L’article 4 de la loi n°2018-771 du 5 septembre 2018 pour la liberté de choisir son avenir professionnel, publiée au Journal Officiel le 6 septembre dernier, modifie l’intitulé du livre III de la sixième partie du Code du travail qui n’est plus relatif à la « formation professionnelle continue » mais à la « formation professionnelle ».

 

Cet article supprime la longue liste des actions de formations prévues par l’article L.6313-1 du Code du travail.

 

Il prévoit que les actions qui entrent dans le champ d’application des dispositions relatives à la formation professionnelle sont :

 

  • – les actions de formation,
  • – les bilans de compétences,
  • – les actions permettant de faire valider les acquis de l’expérience,
  • – les actions de formation par apprentissage.

 

Ainsi, l’apprentissage n’est plus exclu du champ d’application de la formation professionnelle.

 

La loi définit, par ailleurs, l’action de formation comme un parcours pédagogique permettant d’atteindre un objectif professionnel.

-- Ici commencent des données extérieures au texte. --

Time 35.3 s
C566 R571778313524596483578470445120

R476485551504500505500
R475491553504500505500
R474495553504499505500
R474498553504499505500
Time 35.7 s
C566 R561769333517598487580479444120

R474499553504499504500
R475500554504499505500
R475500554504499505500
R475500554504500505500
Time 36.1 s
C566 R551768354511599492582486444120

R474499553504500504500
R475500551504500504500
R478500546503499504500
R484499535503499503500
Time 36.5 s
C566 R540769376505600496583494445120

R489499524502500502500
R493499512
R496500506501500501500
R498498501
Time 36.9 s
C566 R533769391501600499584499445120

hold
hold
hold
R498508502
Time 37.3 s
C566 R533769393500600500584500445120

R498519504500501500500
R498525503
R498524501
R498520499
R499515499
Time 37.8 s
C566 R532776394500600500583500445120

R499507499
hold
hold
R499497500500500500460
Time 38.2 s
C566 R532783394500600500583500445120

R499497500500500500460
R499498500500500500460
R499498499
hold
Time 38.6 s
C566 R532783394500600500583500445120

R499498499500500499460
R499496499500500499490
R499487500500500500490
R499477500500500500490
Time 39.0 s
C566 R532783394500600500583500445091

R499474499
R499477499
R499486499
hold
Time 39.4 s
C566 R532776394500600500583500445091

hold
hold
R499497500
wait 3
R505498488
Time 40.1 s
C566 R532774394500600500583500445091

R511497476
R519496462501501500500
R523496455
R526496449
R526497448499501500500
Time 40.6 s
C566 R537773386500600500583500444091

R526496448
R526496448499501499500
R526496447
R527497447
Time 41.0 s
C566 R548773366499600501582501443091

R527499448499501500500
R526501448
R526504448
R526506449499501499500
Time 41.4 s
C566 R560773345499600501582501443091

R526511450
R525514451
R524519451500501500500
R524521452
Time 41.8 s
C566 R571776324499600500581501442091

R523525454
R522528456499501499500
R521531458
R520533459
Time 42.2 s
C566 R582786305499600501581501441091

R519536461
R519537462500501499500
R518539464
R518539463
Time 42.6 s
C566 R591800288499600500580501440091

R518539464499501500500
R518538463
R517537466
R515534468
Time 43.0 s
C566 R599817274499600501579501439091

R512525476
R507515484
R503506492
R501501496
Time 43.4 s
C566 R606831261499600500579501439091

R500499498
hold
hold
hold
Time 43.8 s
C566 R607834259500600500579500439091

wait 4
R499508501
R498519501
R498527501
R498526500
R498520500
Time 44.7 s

Elle peut être réalisée en tout ou partie à distance, ou en situation de travail, dans des conditions qui seront définies par décret.

 

Il est assigné à l’action de formation quatre objectifs :

 

  • – permettre à toute personne sans qualification professionnelle ou sans contrat de travail d’accéder dans les meilleures conditions à un emploi,
  • – favoriser l’adaptation des travailleurs à leur poste de travail et à l’évolution des emplois, assurer leur maintien dans l’emploi, participer au développement de leurs compétences et permettre l’acquisition d’une qualification plus élevée,
  • – réduire pour les travailleurs dont l’emploi est menacé, les risques résultant d’une qualification inadaptée à l’évolution des techniques et des structures des entreprises en les préparant à une mutation d’activité dans le cadre ou en dehors de leur entreprise et permettre à des salariés dont le contrat de travail est rompu, d’accéder à des emplois exigeant une qualification différente ou à des non-salariés d’accéder à de nouvelles activités professionnelles,
  • – favoriser la mobilité professionnelle.

 

S’agissant des actions de formation par apprentissage, elles ont toujours pour objet de :

 

  • – permettre aux travailleurs titulaires d’un contrat d’apprentissage d’obtenir une qualification professionnelle sanctionnée par un diplôme ou un titre à finalité professionnelle enregistré au répertoire nationale des certifications professionnelles,
  • – dispenser une formation générale associée à une formation technologique et pratique, qui complète la formation reçue en entreprise et s’articule avec elle.

 

La loi attribue à l’apprentissage les nouveaux objectifs suivants :

 

  • – contribuer au développement des connaissances, des compétences et de la culture nécessaire à l’exercice de la citoyenneté,
  • – contribuer au développement de l’aptitude des apprentis à poursuivre des études par la voie de l’apprentissage ou par toute autre voie.

 

La loi instaure également un mécanisme de préparation à l’apprentissage, accessible en amont d’un contrat d’apprentissage, destiné à accompagner les personnes souhaitant s’orienter ou se réorienter par la voie de l’apprentissage.

 

Ces mesures entreront en vigueur le 1er janvier 2019.